In one aspect of the present disclosure, a method of transmitting metadata documents associated with a video, each metadata document comprising format information and time information, comprises the steps of:

- identifying, within every metadata document, distinct elements by their format information and storing elements of equivalent format within sets;
- multiplexing, within each set, elements of common time information;
- compressing at least one of the said multiplexed elements; and
- transmitting a bit-stream containing said at least one multiplexed element.

The main advantage of the proposed disclosure is to provide efficient transmission of the metadata documents associated with the video.

Unlike what has been proposed by the prior art, multiplexing of the metadata documents is done before the compression step. This allows to compress the structure of the metadata documents by grouping them into a reduced set of metadata frames.

In a particular embodiment, the multiplexing step includes the mapping of the elements from a same set onto an abstract representation format.

This enables to group and synchronize metadata in a same time interval.

In a particular embodiment, the method comprises the additional step of choosing between at least two different multiplexing algorithms.

In a particular embodiment, the multiplexing algorithm consists in assembling elements of equivalent format into a single frame element defined by the union of the intersections of the time intervals found between the time information of said elements of equivalent format.

This corresponds to a so-called “lax” synchronization. Such an algorithm is particularly well-suited to efficient compression, since it reduces the number of time intervals to compress.

Alternatively, the multiplexing algorithm consists in assembling elements of equivalent format into one or more frame elements defined by the intersection of the time interval found between the time information of said elements of equivalent format.

This corresponds to a so-called “strict” synchronization. Such an algorithm is particularly well-suited to precise synchronization.

In a particular embodiment, a plurality of the multiplexed elements is grouped into segments and the compressing is performed independently on each segment.
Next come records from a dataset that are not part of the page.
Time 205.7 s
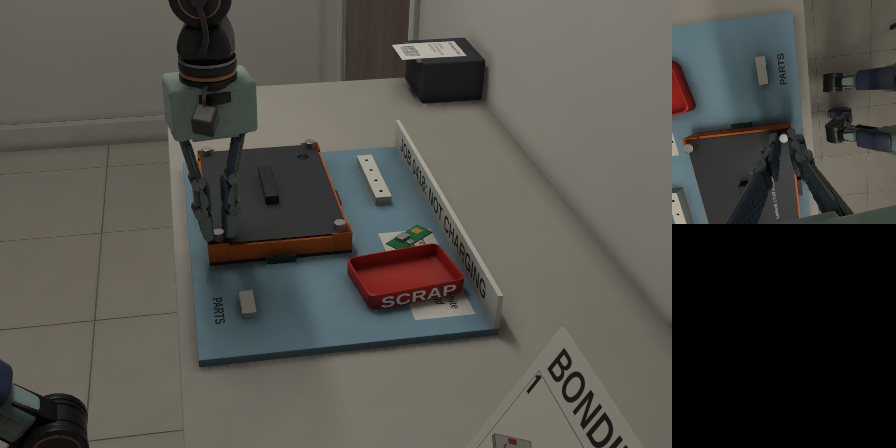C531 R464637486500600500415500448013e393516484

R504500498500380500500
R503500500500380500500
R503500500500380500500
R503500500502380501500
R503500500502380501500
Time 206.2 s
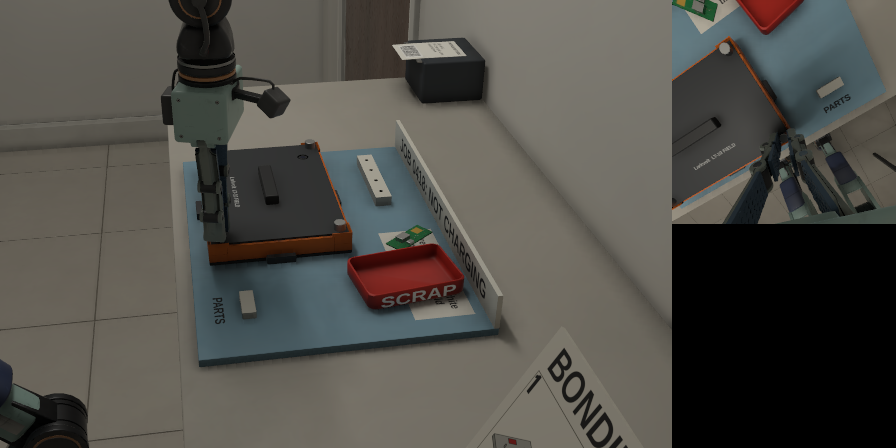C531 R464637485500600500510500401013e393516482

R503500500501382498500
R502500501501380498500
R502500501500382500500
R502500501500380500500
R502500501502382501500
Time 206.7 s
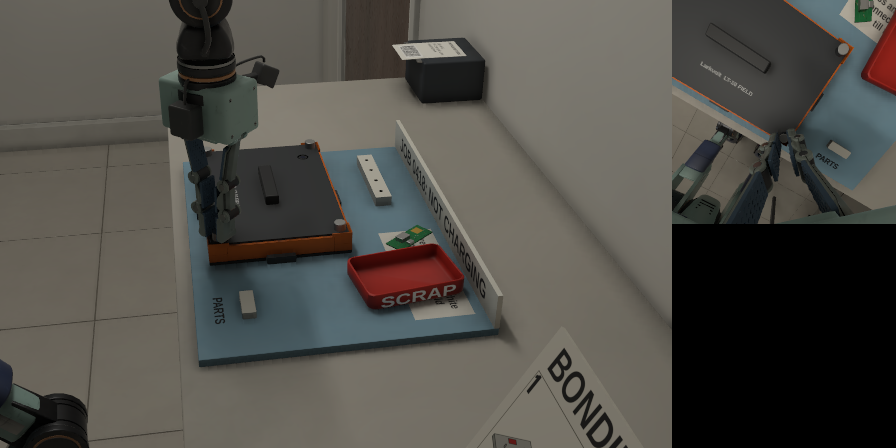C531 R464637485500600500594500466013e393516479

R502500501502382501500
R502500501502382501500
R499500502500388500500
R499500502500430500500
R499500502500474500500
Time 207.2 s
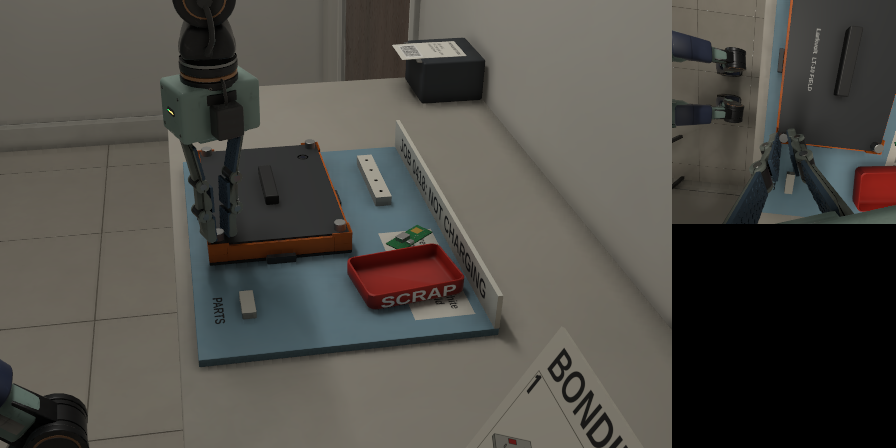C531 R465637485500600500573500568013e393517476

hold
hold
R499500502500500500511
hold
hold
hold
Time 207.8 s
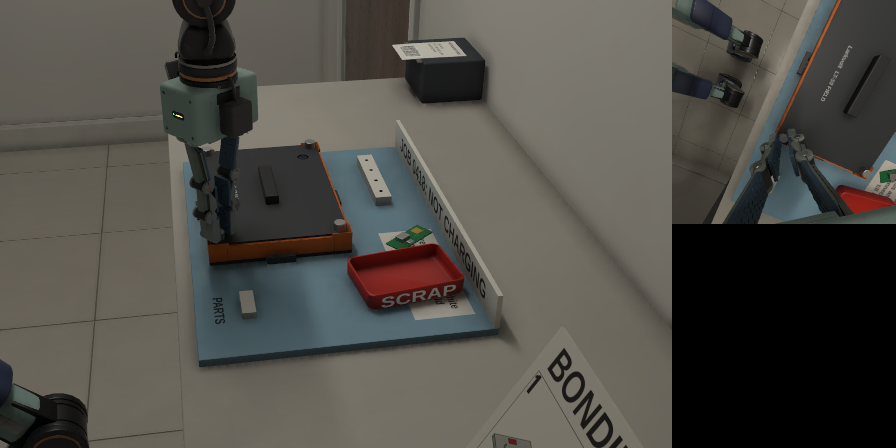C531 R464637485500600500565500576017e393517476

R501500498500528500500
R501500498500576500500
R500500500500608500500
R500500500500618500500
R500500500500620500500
The size of the segment may be based upon the video segments duration provided in the video multimedia documents.

In a preferred embodiment, the segment compression is performed using the Efficient XML interchange format.

In a particular embodiment, the number of multiplexed elements within a segment is based upon the segment duration information provided in a multimedia document containing a description of the video.

In a particular embodiment, the size of such segments may be used as a criterion for compressing, by using the self-contained option of the EXI format, for more than one element.

In order to do so, an extension of a standard EXI compressor may be used.

In a particular embodiment, each value of the elements in the segment are further compressed using a deflate algorithm.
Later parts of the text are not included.